Studies on the curative effects of hyperthermia and radiation therapy on treatment of cancer show strong evidence of synergistic enhancement when both radiation and hyperthermia treatment modalities are applied simultaneously. A variety of tissue heating approaches developed to date still fail to overcome essential limitations such as inadequate temperature control, temperature non-uniformity, and prolonged time delay between hyperthermia and radiation treatments. We propose a new self-regulating Thermo-brachytherapy (TB) seed, which serves as a source of both radiation and heat for concurrent administration of brachytherapy and hyperthermia.

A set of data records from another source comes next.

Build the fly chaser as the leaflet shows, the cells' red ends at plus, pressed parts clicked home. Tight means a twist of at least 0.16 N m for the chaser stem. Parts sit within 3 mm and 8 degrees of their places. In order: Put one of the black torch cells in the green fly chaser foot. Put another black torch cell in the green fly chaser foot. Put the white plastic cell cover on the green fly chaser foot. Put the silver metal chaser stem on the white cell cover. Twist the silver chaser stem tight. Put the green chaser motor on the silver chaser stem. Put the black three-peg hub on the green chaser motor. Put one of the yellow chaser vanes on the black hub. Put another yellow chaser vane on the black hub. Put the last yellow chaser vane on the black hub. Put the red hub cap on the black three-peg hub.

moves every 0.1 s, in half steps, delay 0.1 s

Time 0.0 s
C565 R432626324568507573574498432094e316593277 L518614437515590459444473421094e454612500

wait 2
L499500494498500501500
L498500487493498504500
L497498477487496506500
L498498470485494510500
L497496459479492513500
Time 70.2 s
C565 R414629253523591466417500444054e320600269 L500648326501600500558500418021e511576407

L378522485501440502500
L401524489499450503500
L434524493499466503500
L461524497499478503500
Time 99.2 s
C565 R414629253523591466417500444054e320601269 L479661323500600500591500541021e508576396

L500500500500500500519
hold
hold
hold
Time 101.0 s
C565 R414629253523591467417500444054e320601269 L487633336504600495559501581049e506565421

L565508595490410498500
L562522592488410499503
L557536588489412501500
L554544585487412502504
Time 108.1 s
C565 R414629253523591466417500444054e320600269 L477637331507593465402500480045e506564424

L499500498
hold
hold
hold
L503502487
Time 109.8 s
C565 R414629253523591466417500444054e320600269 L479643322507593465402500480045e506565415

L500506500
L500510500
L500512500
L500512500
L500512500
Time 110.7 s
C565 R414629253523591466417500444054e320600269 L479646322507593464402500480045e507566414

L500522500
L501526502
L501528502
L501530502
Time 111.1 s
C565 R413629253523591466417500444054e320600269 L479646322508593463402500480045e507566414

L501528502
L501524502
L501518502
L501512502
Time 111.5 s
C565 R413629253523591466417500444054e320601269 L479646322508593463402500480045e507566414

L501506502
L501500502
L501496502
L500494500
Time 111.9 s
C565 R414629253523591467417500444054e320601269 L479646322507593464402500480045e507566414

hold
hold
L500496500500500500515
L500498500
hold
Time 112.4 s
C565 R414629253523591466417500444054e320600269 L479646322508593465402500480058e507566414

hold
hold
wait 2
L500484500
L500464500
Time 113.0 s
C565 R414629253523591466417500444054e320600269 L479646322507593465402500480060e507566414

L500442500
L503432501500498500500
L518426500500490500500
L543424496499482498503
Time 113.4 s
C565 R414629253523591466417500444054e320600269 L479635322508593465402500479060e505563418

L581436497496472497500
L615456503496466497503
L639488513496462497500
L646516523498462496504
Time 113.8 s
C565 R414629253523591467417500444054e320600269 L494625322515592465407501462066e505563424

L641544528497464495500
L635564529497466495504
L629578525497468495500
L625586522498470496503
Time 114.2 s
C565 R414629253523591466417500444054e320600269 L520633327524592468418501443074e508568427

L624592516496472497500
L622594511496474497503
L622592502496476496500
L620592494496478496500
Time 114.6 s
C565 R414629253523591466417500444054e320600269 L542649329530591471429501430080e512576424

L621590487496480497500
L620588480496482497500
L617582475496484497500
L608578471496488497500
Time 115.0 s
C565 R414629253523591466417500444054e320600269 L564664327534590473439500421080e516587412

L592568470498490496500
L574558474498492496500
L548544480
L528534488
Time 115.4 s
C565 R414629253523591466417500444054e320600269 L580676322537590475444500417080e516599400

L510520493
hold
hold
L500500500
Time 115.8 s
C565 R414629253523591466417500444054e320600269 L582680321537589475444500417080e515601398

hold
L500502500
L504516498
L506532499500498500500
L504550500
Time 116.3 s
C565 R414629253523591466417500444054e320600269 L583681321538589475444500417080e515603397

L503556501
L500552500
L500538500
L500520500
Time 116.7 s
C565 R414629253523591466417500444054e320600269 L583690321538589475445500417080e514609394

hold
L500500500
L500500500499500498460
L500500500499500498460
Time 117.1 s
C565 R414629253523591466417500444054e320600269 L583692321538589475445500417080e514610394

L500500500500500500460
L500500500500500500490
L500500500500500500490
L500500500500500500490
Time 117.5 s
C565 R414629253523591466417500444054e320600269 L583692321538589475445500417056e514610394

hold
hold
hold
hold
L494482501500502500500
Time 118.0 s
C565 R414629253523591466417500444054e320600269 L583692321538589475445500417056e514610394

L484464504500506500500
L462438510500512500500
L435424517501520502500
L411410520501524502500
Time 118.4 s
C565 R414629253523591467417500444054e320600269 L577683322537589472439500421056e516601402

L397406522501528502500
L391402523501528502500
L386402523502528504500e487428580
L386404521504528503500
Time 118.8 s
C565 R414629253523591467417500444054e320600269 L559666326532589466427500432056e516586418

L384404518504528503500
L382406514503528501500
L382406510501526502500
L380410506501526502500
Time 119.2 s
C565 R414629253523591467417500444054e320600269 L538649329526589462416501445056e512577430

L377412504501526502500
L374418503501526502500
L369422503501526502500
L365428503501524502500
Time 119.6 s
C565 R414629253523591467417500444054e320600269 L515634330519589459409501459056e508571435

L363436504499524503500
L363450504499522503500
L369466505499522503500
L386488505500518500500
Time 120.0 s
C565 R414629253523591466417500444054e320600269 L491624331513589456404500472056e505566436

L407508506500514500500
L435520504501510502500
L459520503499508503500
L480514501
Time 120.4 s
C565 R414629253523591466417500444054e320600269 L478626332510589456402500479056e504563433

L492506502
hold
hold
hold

The proposed seed is based on the BEST seed model 2301, where the tungsten marker core and the air gap are replaced with ferromagnetic material. The ferromagnetic core produces heat when subjected to an alternating electromagnetic (EM) field and effectively shuts off after reaching the Curie temperature (TC) of the ferromagnetic material, thus establishing temperature self-regulation. The seed has a ferromagnetic Ni-Cu alloy core having a Curie transition at a temperature of 52 O C. This study summarizes the design and development of the self regulating ferromagnetic core TB seed for the concurrent hyperthermia and brachytherapy treatments. An experimental study of the magnetic properties of the Ni1-xCux (0.28= x =0.3) alloys, and the simulation studies of radiation and thermal distribution properties of the seed have been performed. A preliminary experiment for the ferromagnetic induction heating of Ni-Cu needles has been carried out to ensure the practical feasibility of the induction heating.
Radiation dose characterizing parameters (dose rate constant and other TG-43 factors) were calculated using the Monte Carlo method. For the thermal characteristics, we studied a model consisting of single or multiple seeds placed in the central region of a cylindrical phantom using a finite-element analysis method, with and without considering the effect of the blood perfusion.
The experimental study of the Ni-Cu alloys shows that heat treatment has a strong influence on the magnetic properties of the Ni-Cu alloy. The TC of the Ni1-xCux alloy decreases drastically with an increase in copper composition in the alloy. The study of the thermal expansion properties of the seed materials in the range of 37 O C to 60 O C shows negligible change in dimension due to the change of the temperature during the treatment. Imaging studies using CT and plane X-ray radiographs on the other hand, demonstrated that the new seed preserves the radiographic properties of the standard BEST seed model 2301 and is realistic for clinical use.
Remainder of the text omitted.